What this doesn't capture

Steady-rate math ignores real-world volatility. Actual returns are lumpy; sequence-of-returns risk matters most in drawdown; fees and taxes drag on compound growth; and behaviour changes in drawdowns can reduce outcomes below the projection. Treat the number as one scenario, not a forecast.

Example Scenario

£1,000,000 £ with £40,000 £/yr at returns -20%/5%/25% = $36,900.00.

Inputs

Starting Portfolio Balance:1,000,000 £
Annual Withdrawal:40,000 £
Year 1 Return %:-20
Year 2 Return %:5
Year 3 Return %:25
Expected Result$36,900.00

This example uses typical values for illustration. Adjust the inputs above to match a specific situation and see how the result changes.

Sources & Methodology

Methodology

Compare ending balance with same returns in different sequences (bad first vs good first).
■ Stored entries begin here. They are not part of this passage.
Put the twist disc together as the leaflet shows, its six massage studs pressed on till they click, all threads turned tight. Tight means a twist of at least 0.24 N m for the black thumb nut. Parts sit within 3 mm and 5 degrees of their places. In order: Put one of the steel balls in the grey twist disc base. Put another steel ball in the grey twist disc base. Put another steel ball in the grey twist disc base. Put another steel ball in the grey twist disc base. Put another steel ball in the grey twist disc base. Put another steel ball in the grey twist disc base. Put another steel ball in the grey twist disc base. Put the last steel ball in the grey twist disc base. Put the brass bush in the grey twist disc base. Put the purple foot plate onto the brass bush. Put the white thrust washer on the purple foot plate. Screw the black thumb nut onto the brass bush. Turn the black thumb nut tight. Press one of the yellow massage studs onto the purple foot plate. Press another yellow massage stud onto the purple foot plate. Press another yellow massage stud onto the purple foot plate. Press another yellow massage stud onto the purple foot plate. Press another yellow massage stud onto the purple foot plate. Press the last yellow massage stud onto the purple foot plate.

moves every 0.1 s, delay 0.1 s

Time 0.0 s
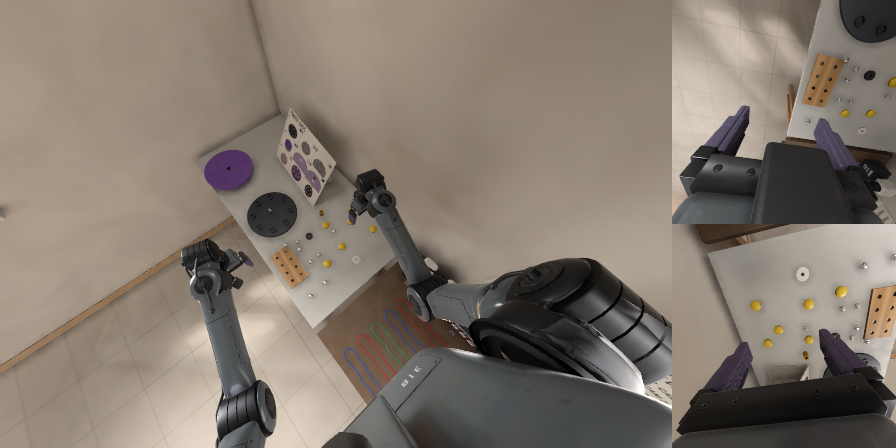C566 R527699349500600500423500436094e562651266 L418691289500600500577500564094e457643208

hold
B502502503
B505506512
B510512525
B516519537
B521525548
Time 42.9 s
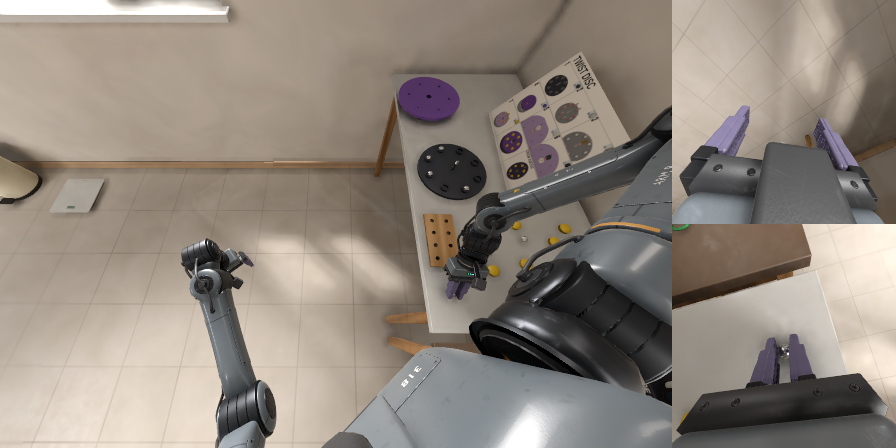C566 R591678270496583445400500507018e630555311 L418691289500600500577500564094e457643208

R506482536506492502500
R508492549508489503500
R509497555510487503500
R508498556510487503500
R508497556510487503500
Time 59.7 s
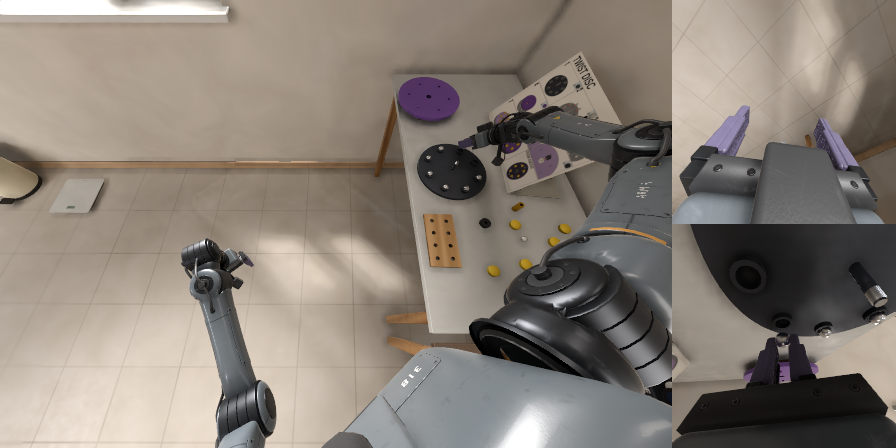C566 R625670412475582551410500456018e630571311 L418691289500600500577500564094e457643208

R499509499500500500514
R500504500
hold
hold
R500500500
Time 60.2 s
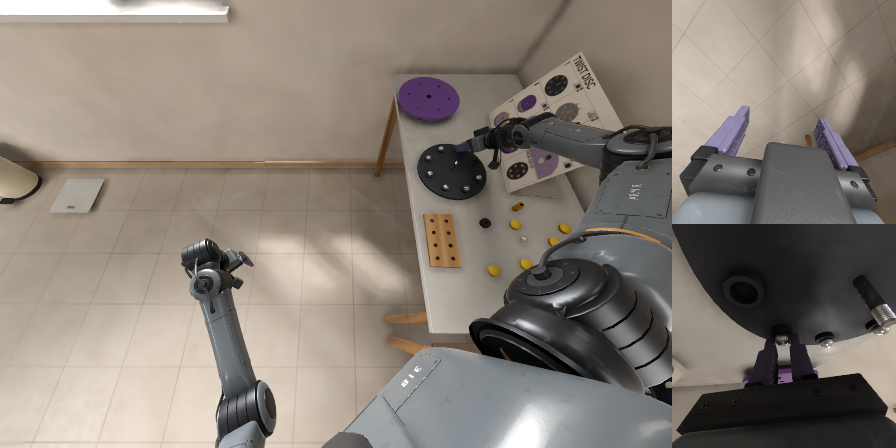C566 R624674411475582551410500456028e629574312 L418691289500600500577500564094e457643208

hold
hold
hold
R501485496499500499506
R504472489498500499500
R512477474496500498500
Frequently Asked Questions

Why sequence matters in retirement?
Withdrawing while market is down means selling more shares at low prices. Less capital to participate in eventual recovery. Bad returns early in retirement can be devastating - portfolio depleted before market recovers. Same returns in different order during accumulation: identical outcome (no withdrawals).
Mitigation strategies?
(1) Bond tent: higher bond % at retirement, glide back to stocks. (2) Cash buffer: 2-3 years expenses in cash to avoid selling stocks during downturns. (3) Variable withdrawal: cut spending in bad years (take 3% instead of 4%). (4) Part-time work first 5 years to reduce withdrawal pressure. (5) Annuity for base income, portfolio for upside.
When is sequence risk worst?
First 5-10 years of retirement (Bengen research). Bad returns then have most damaging long-term effect. After 15+ years of withdrawals, sequence risk diminishes (portfolio either survived or didn't). Pre-retirement and accumulation phase: zero sequence risk - just average returns matter.
Safe withdrawal rate (SWR)?
Bengen's 4% rule: 4% withdrawal of initial portfolio, adjusted for inflation, succeeds 95%+ over 30 years historically. Adjustments: 3.3-3.5% for longer retirements (40+ years), 4.5%+ if flexible (cut in bad years). Sequence risk is the reason 4% isn't 7% (the long-term return) - need buffer for bad early years.